The Ansar al-Sharia militant group attacked a camp on Monday belonging to army special forces, residents there said. Forces of a renegade general fighting Islamists later joined the battle, using combat helicopters, they added.

Among the eight dead were at least five soldiers, according to a hospital who asked not to be identified.

Irregular forces loyal to former army general Khalifa Haftar – who wants to purge the North African state of Islamist militants he says the weak central government has failed to control – supported the army as fighting spread to other parts of Benghazi, his spokesman Mohamed al-Hejazi said.

Helicopters took off from Benghazi’s Benina air base, where regular military units have joined Haftar’s campaign which began last month, residents said.

The government, rival militia brigades and political factions have rejected Haftar’s offensive against militants as an attempted coup, after his forces also stormed parliament a week ago.

Ansar al-Sharia, listed as a terrorist group by Washington, warned the United States last week against interfering in Libya’s crisis and accused Washington of backing Haftar.

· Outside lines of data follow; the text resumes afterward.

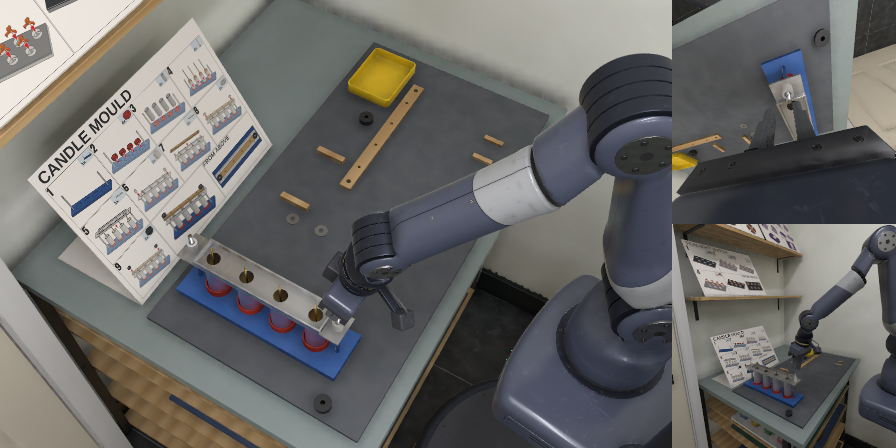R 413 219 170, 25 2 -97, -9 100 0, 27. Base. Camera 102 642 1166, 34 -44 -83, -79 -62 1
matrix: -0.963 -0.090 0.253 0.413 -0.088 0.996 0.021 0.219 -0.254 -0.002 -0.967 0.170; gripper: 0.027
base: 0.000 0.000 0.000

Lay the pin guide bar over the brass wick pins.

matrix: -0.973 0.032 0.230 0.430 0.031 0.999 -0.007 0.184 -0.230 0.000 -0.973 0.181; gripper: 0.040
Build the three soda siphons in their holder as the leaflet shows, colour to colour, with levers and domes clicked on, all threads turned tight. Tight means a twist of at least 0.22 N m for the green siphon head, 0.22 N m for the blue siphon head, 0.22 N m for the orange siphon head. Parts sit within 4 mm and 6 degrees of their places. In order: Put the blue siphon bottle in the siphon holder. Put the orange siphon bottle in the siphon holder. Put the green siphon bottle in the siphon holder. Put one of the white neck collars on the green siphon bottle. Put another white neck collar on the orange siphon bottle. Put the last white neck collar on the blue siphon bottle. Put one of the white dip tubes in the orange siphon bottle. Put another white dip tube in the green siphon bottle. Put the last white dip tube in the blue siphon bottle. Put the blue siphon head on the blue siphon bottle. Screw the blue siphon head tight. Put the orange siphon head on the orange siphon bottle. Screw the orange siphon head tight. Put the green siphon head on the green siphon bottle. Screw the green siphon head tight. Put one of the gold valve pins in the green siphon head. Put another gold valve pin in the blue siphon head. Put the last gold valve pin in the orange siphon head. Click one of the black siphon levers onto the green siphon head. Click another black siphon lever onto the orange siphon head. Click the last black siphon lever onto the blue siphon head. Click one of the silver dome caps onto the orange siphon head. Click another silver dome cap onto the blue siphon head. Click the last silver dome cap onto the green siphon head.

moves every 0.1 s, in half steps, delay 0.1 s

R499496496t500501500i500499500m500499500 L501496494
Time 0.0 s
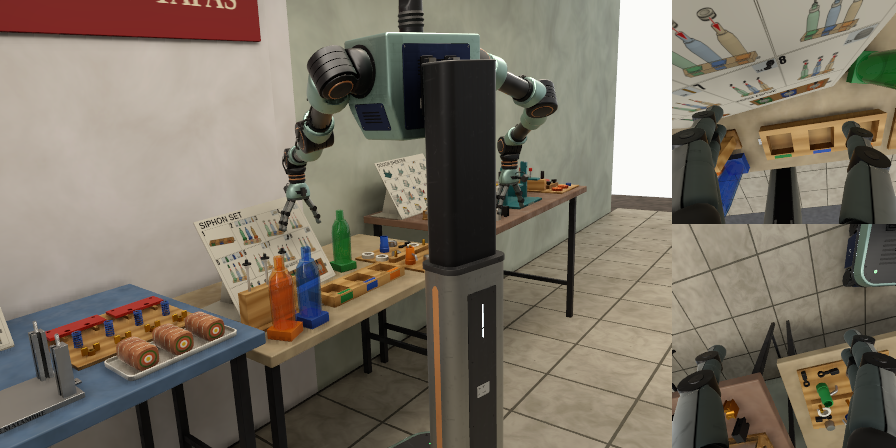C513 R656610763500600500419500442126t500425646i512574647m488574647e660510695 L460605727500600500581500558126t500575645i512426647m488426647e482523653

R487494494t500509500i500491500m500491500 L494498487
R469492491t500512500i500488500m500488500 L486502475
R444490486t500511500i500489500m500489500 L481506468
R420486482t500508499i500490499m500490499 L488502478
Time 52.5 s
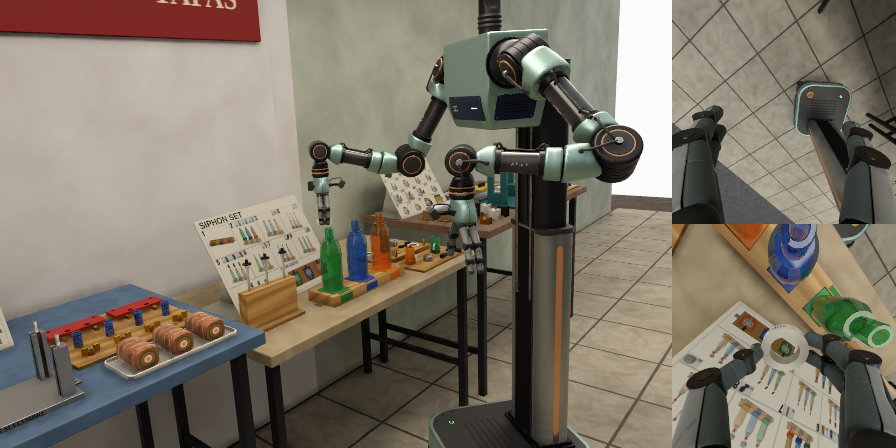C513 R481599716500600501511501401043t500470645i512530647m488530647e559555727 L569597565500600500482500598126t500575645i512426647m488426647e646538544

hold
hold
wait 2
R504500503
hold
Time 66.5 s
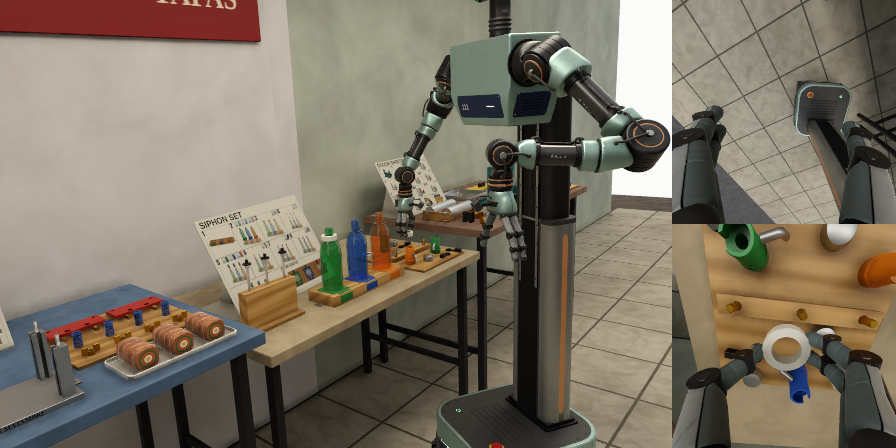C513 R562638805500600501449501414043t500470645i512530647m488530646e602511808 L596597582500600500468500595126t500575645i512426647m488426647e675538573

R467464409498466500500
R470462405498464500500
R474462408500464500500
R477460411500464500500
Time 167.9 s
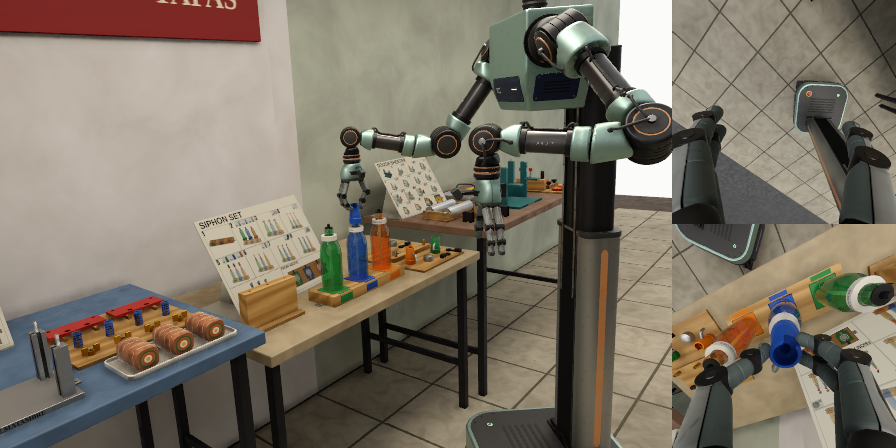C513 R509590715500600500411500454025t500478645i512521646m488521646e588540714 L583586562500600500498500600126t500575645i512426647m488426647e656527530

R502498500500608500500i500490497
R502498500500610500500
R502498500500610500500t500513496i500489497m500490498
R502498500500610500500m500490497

Gaddafi’s one-man rule, followed by three years of unrest, have left Libya with few functioning institutions and no real national army to impose authority on the competing militias and brigades of former rebels who have become power-brokers.

The acting prime minister, Abdullah Al-Thinni, refused on Wednesday to hand over power to a newly elected premier. The OPEC oil producer now has two prime ministers and a parliament deadlocked by splits between factions.